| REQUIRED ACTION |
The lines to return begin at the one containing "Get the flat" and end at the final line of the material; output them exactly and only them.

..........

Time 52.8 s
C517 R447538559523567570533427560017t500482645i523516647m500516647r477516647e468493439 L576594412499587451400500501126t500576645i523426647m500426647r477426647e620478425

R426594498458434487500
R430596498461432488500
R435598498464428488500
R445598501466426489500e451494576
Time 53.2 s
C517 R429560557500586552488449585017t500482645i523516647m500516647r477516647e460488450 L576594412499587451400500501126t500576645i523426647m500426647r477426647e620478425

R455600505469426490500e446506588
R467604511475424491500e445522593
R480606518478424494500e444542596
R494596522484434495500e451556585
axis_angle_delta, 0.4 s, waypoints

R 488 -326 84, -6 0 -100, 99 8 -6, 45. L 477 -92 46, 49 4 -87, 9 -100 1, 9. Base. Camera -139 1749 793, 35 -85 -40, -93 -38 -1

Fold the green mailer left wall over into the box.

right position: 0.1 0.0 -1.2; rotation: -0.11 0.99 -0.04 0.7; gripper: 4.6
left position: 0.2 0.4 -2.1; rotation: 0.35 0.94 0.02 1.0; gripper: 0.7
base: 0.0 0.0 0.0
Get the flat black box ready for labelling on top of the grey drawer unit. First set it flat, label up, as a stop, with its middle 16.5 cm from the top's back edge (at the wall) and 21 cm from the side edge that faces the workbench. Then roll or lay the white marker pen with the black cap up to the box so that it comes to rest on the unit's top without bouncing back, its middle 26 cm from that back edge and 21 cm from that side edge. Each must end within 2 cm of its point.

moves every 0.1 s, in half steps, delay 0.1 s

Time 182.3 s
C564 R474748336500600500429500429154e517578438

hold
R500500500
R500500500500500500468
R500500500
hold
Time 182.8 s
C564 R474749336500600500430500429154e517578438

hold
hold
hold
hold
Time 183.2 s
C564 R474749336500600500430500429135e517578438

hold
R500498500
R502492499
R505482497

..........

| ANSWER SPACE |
Get the flat black box ready for labelling on top of the grey drawer unit. First set it flat, label up, as a stop, with its middle 16.5 cm from the top's back edge (at the wall) and 21 cm from the side edge that faces the workbench. Then roll or lay the white marker pen with the black cap up to the box so that it comes to rest on the unit's top without bouncing back, its middle 26 cm from that back edge and 21 cm from that side edge. Each must end within 2 cm of its point.

moves every 0.1 s, in half steps, delay 0.1 s

Time 182.3 s
C564 R474748336500600500429500429154e517578438

hold
R500500500
R500500500500500500468
R500500500
hold
Time 182.8 s
C564 R474749336500600500430500429154e517578438

hold
hold
hold
hold
Time 183.2 s
C564 R474749336500600500430500429135e517578438

hold
R500498500
R502492499
R505482497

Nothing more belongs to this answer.